All containers require an image, which provides the visible root file system on which the container will operate.  This includes the directory layouts, file timestamps, Unix modes, and extended attributes from '/' on up.  An image may contain a complete Linux distribution or nothing at all.

To start a container both an image and compatible storage driver is required.  The storage driver must be able to provide a layered file system.  The idea is that multiple containers may run concurrently on the same server using the same copy of the data within the image.  Any writes performed will be saved in such a way that only the container that wrote to it will be able to access the updated version of the file.

The changes made within a container can be persisted via a snapshot.  Some tools use this functionality implicitly, e.g. a docker build on a Dockerfile will create a snapshot automatically after each processed statement.  Snapshots can then be used for file system rollback.  Common use cases for rollback are to revert to the first sign of issues within a build or installation process after a failure.

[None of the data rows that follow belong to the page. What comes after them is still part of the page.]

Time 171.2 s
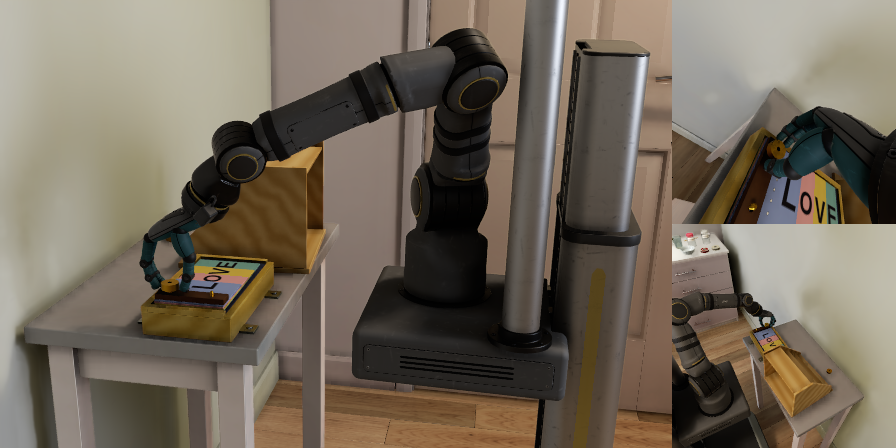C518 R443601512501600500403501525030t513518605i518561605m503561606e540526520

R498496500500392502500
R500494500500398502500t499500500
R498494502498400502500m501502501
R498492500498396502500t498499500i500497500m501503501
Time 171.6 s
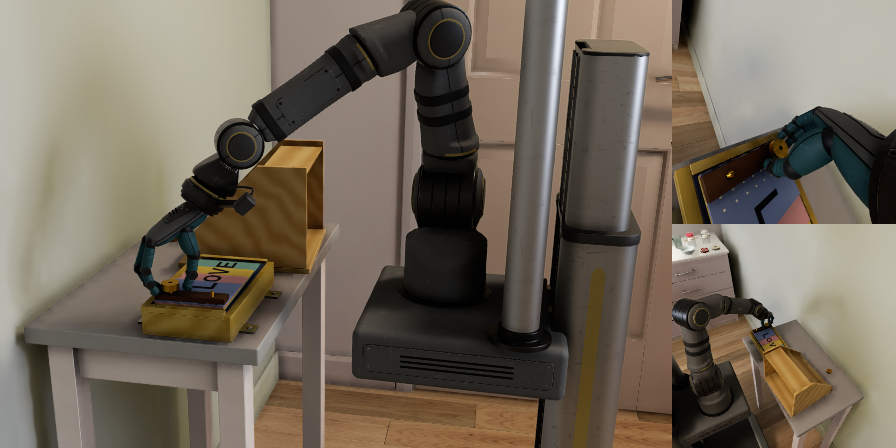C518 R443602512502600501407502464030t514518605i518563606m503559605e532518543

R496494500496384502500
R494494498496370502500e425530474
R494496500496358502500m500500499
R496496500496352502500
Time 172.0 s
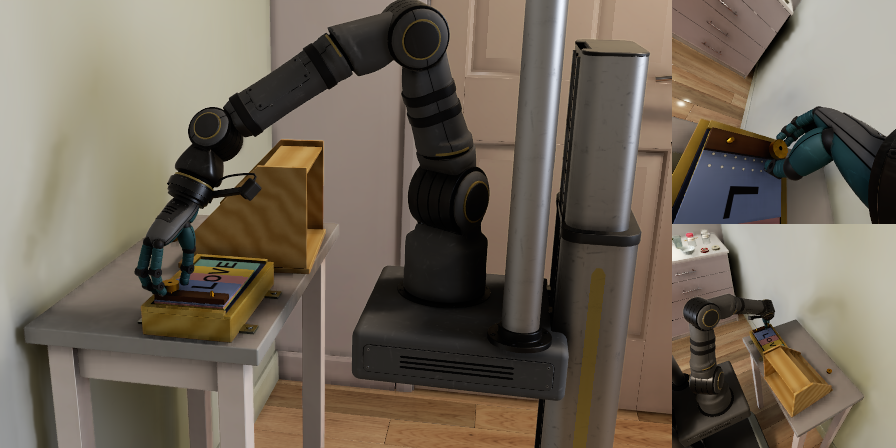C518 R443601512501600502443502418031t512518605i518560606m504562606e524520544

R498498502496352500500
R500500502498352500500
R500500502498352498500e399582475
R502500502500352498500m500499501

Containers can be started with mounts separate from the base image, e.g. Docker "volumes".  Also, tools can be provided to mount external file systems, using traditional methods as well, e.g. via NFS mounts.  This is particularly important if a container relies on high write volume and/or performance within a portion of the file system.

What's in the Box?

Images will be in one of two states: within a storage backend or in a file archive.  Both Docker and Rocket projects use tar as their archive format for offline storage, https://github.com/appc/spec/blob/master/SPEC.md#app-container-image .  Both specify nested tars with the outer layer containing meta data files, including a JSON file describing the image format.  The storage backend formats vary greatly.  Some examples of storage backends for Docker are:
  • AUFS
  • LVM
  • BTRFS
  • OverlayFS
These file systems fall into one of two categories:

  • Union file system: Combines base image with changes via union mount, http://en.wikipedia.org/wiki/Union_mount 
  • Copy-on-write file system: Combines base image with changes via snapshot deltas
Either system will allow independent containers to run, re-using files where possible, creating new ones as needed.  Union file systems typically resolve access more quickly, but must create completely new files if any portion of a file is modified within a container.  Snapshot CoW file systems can store deltas at a block level, so that small changes to big files only result in small deltas.

AUFS is a union file system, and one of the original storage backends for Docker.  Use of AUFS did require compilation of a custom kernel to be made available for use.  It is fast becoming a historical note in the Docker history, as other options were pursued after it was not accepted in the upstream Linux kernel.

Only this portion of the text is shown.